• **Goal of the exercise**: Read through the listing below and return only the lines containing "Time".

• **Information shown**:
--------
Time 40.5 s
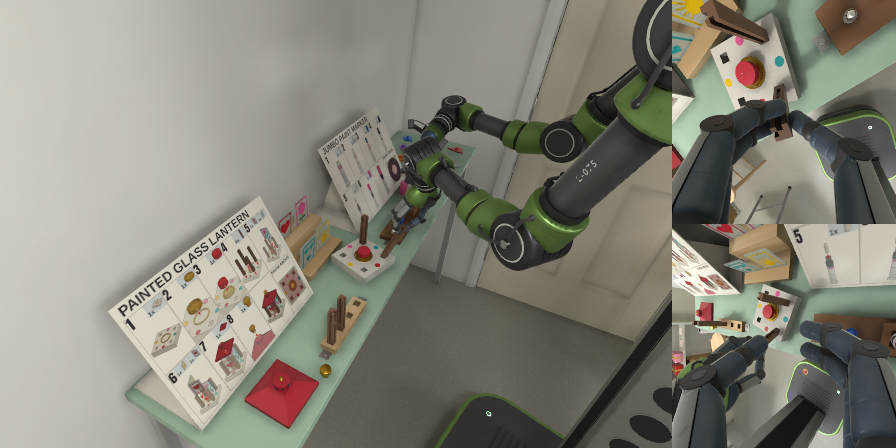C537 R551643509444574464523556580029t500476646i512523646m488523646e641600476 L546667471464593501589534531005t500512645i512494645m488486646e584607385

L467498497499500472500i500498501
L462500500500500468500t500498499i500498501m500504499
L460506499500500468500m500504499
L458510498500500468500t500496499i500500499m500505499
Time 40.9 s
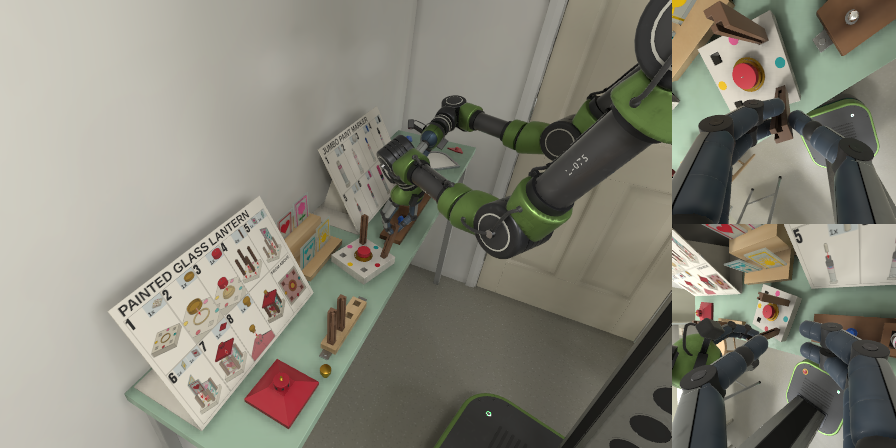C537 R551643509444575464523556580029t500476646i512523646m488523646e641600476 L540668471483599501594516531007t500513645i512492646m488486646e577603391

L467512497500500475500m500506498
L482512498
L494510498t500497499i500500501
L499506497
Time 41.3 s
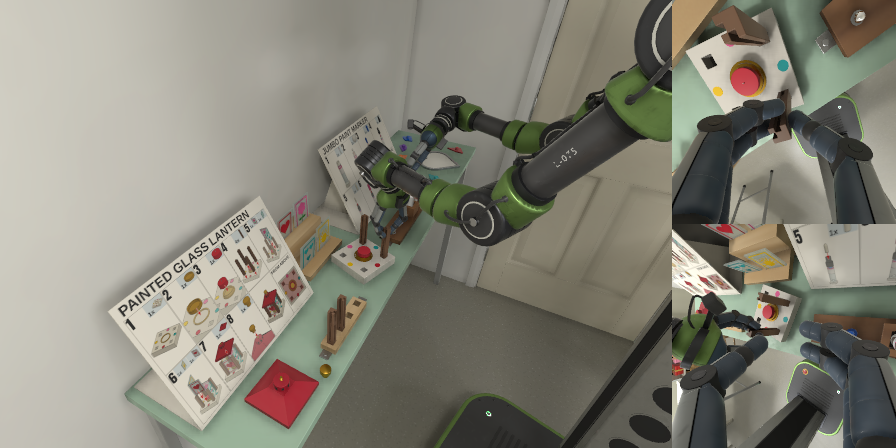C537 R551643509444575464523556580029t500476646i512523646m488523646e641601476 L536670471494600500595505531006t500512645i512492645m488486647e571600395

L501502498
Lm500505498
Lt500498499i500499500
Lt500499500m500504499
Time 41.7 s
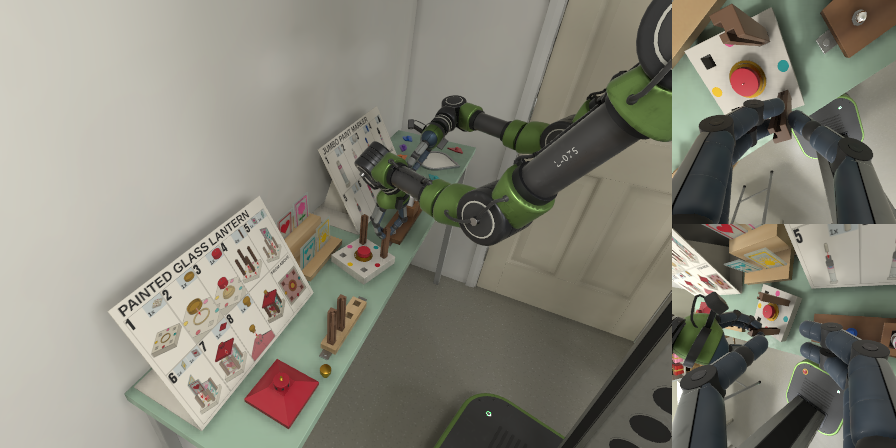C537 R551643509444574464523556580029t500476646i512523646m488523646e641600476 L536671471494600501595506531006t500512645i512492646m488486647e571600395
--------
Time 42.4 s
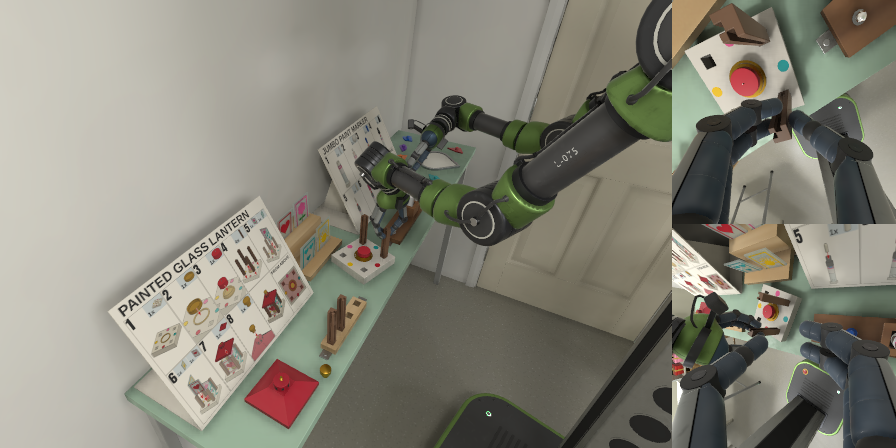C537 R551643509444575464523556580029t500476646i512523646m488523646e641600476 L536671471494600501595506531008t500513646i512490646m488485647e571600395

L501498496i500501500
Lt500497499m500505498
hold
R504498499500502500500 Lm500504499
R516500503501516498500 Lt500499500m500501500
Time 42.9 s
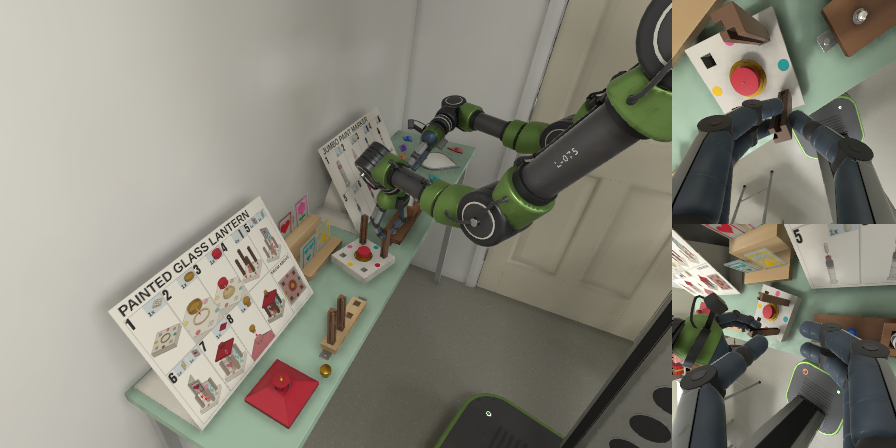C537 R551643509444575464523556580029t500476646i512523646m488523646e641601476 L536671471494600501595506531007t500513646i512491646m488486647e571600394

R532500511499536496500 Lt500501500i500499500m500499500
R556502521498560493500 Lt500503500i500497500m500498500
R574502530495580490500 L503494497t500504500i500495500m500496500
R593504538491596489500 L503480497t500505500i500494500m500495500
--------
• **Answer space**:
Time 40.5 s
Time 40.9 s
Time 41.3 s
Time 41.7 s
Time 42.4 s
Time 42.9 s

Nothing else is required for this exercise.